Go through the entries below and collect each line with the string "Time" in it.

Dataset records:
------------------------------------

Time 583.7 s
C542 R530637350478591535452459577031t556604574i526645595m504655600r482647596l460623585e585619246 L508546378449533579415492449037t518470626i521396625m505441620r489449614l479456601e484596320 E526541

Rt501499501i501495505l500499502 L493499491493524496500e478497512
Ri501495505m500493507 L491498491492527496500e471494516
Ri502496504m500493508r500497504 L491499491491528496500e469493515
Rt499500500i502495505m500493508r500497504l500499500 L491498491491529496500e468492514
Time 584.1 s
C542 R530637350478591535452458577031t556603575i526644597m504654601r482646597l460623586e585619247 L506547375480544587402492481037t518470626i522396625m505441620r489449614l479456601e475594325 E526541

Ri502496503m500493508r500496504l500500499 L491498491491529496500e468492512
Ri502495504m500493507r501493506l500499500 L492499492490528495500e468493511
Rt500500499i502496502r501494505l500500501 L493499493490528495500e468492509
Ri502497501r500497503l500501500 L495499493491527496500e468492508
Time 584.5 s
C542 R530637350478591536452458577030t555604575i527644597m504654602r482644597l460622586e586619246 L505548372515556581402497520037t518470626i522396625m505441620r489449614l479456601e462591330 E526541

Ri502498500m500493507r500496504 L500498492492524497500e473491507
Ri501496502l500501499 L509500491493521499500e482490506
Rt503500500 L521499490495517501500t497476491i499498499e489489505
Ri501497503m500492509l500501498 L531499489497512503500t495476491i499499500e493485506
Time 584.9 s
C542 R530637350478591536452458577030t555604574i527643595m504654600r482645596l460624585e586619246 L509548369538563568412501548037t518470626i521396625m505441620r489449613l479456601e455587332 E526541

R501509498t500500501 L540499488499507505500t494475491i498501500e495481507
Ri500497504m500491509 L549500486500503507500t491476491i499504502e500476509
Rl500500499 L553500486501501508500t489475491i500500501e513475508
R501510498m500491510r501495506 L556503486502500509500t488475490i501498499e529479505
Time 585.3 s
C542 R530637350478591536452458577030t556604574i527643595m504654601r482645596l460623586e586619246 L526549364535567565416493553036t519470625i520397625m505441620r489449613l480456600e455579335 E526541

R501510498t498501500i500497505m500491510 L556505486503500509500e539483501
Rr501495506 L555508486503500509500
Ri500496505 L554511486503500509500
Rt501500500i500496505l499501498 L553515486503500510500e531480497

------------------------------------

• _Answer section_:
Time 583.7 s
Time 584.1 s
Time 584.5 s
Time 584.9 s
Time 585.3 s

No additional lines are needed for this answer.